Judge at the State Security Court
- In office 1994–2000

Judge at the Court of Cassation
- In office 2000–2006

Personal details
- Born: 1941 (age 84–85) Tut, Turkey
- Citizenship: Turkish
- Party: Patriotic Party

= Turgut Okyay =

Turgut Okyay (born 1941 Tut, Adıyaman) is a Turkish judge and politician and known for being the judge who presided over the State Security Court of Ankara which condemned Abdullah Öcalan to death.

== Education ==
He attended high school in Adana and studied law at the Faculty of Law of the University of Ankara from which he graduated in 1964. After graduation, he served in the military service for two years.

== Professional career ==
He entered the public administration and served as a judge in several cities before being appointed in 1994 as a judge at the State Security Court of Ankara.

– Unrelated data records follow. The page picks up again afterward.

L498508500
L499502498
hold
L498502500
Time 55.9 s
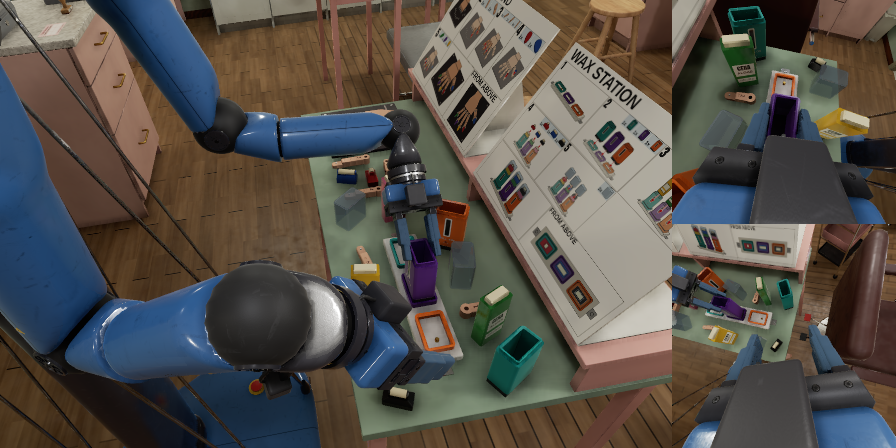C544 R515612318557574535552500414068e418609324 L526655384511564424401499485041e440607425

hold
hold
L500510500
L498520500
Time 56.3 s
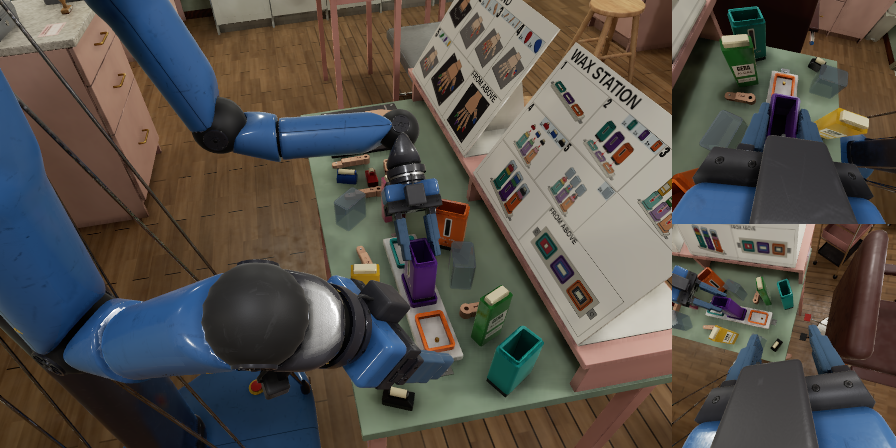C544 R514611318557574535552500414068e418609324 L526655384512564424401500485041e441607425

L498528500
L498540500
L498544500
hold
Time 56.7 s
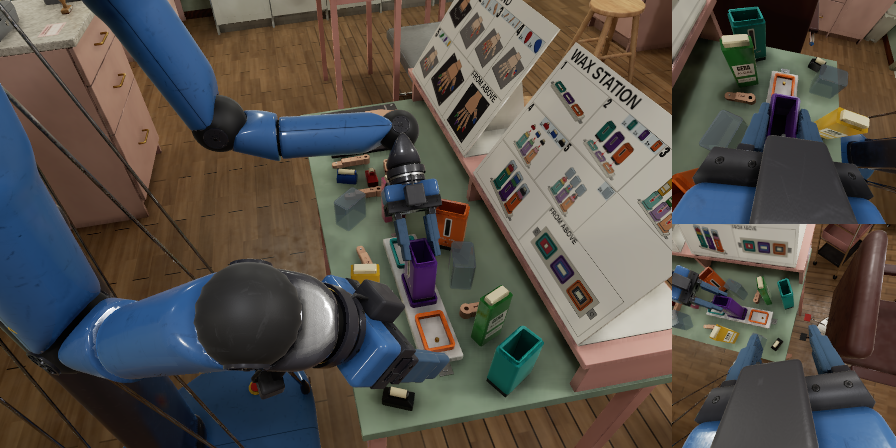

During the Trial of Abdullah Öcalan the leader of the Kurdistan Workers' Party (PKK), he presided over the State Security Court which sentenced Öcalan to death on the 29 June 1999. He stated he personally was against the death penalty but had to apply it. In the year 2000 he was appointed to the Court of Cassation from which he retired in 2006.

== Political career ==
In February 2015 he joined the Workers Party of Turkey (IP) led by Doğu Perinçek. After the party changed its name in Patriotic party (VP) in the party congress the same month, Okyay became its vice president and Adana candidate for the parliamentary election of 2015. In his electoral campaign he advocated for a Turkish worldwide leadership in the fields of human rights and democracy. He was not elected.